Created attachment 384628 [details] gzipped tar archive with test program to generate address traps This program consists of a custom "debugger" (watcher) which debugs the watchme program, using the debug registers to generate zillions of address traps in multiple threads.
Created attachment 384630 [details] normal boot on 2nd virtual machine Here is a screenshot of the virtual machine booting normally. This was the very first virtual machine booted after a reboot of the host.
Created attachment 384631 [details] screenshot of another boot showing sigtrap disruption In this screen shot, another virtual machine is running the test program, and you can see the sigtrap abort being reported during this boot of the same vm that had no problem booting before the test program was started.
Created attachment 384633 [details] sles10i virtual machine xml definition The sles10i virtual machine was the one I built and ran the test program on where the debug registers were modified and the address traps generated. My impression is that the specific virtual machines don't really make any difference, but I include this for a complete description of the problem.
Created attachment 384635 [details] the 2nd virtual machine sles10x xml definition This is the sles10x virtual machine which the screen shots were from. Booting this machine worked before I ran the test over on sles10i, and failed after I shut it down, started the test over on sles10i, and tried booting it again.

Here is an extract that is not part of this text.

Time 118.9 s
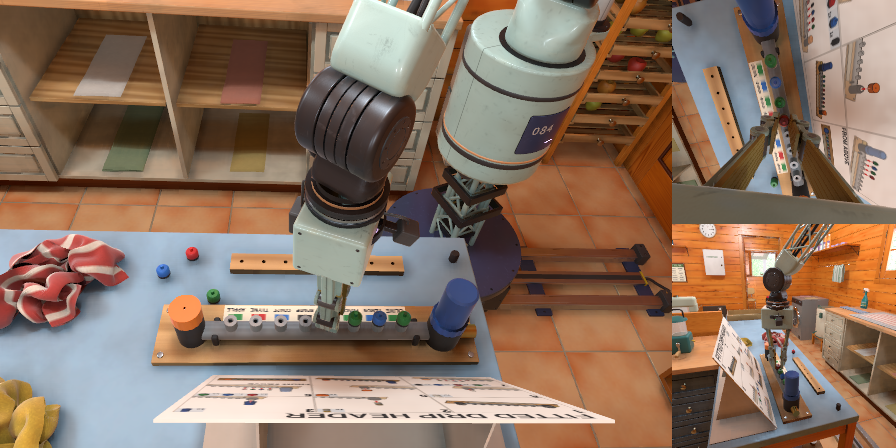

The kvm host is an 8 core opteron with 8 gig of memory, smolt profile: http://www.smolts.org/client/show/pub_fde3037c-3bfd-4a28-9f73-601d559b6567
>I run a program on one virtual machine which generates gazillions of >SIGTRAPs by using the DBn debug registers to do address traps. I meant to say the DRn registers, not DBn.
More data (but I don't know what it means): I've been trying to use the test program to trigger this bug on my home system (a 4 core single chip intel box), and I have not yet seen it fail. The intel system at work, however, has exhibited this symptom by having a kernel build fail with the compiler aborting due to a SIGTRAP, but I haven't explicitly run my test program to see it trigger the failure on an intel box. The two systems I have now seen show this symptom are both dual socket motherboards with two 4 core chips (opterons in one, xeon in the other), so perhaps something about multiple cpu chips makes this more likely. Here's the smolt profile for the dual cpu intel box: http://www.smolts.org/client/show/pub_7cfd66c1-0166-4f15-92ca-739b774c9559 (It is running a somewhat old fedora 11).
I have just installed fedora 13 (and grabbed all updates) on the host machine described in the original bug. I then ran the exact same test with the exact same test program and virtual machines hosted on the new fedora 13 host kernel, and I am happy to say that after multiple reboots of the sles10x virtual machine while sels10i was running my test program, I did not see a single spurious SIGTRAP interfere with the sles10x virtual machine. It will be a while before I have lots of results from running my testbeds continuously, but it certainly looks like this problem may be fixed in the latest KVM code. Rpms currently on system for this test are: qemu-kvm-0.12.3-8.fc13.x86_64 qemu-img-0.12.3-8.fc13.x86_64 qemu-system-x86-0.12.3-8.fc13.x86_64 qemu-common-0.12.3-8.fc13.x86_64 gpxe-roms-qemu-1.0.0-1.fc13.noarch kernel-2.6.33.5-112.fc13.x86_64
Right, the fix for this went into the upstream kernel and should be available in an update for the F-12 kernel.